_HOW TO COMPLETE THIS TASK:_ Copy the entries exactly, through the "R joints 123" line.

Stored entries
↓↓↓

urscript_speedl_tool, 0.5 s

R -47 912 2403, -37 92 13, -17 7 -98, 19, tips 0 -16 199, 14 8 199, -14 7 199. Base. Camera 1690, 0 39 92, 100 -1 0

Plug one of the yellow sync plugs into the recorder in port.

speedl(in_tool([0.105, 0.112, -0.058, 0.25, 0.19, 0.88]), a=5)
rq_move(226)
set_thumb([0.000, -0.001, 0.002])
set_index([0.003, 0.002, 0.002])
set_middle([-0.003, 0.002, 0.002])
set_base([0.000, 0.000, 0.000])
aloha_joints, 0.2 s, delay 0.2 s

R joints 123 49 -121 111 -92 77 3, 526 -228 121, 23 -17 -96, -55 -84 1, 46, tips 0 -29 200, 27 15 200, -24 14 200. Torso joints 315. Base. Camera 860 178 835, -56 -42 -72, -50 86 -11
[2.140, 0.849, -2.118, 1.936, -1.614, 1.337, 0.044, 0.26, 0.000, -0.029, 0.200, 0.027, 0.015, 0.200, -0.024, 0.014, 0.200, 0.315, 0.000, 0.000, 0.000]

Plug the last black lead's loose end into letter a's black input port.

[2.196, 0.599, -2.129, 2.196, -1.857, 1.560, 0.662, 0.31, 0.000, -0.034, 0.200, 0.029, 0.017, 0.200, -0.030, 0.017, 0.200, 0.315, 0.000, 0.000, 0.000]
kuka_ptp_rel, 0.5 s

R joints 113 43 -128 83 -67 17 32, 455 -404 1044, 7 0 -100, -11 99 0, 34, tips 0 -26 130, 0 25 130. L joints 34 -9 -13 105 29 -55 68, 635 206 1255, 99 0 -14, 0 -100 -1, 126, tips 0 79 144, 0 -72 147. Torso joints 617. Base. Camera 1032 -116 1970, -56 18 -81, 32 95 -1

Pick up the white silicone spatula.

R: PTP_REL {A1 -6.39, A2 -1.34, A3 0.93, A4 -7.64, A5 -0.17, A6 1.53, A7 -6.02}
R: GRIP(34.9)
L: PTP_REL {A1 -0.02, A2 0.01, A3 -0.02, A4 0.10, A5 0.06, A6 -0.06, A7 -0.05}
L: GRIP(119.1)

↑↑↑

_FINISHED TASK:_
urscript_speedl_tool, 0.5 s

R -47 912 2403, -37 92 13, -17 7 -98, 19, tips 0 -16 199, 14 8 199, -14 7 199. Base. Camera 1690, 0 39 92, 100 -1 0

Plug one of the yellow sync plugs into the recorder in port.

speedl(in_tool([0.105, 0.112, -0.058, 0.25, 0.19, 0.88]), a=5)
rq_move(226)
set_thumb([0.000, -0.001, 0.002])
set_index([0.003, 0.002, 0.002])
set_middle([-0.003, 0.002, 0.002])
set_base([0.000, 0.000, 0.000])
aloha_joints, 0.2 s, delay 0.2 s

R joints 123 49 -121 111 -92 77 3, 526 -228 121, 23 -17 -96, -55 -84 1, 46, tips 0 -29 200, 27 15 200, -24 14 200. Torso joints 315. Base. Camera 860 178 835, -56 -42 -72, -50 86 -11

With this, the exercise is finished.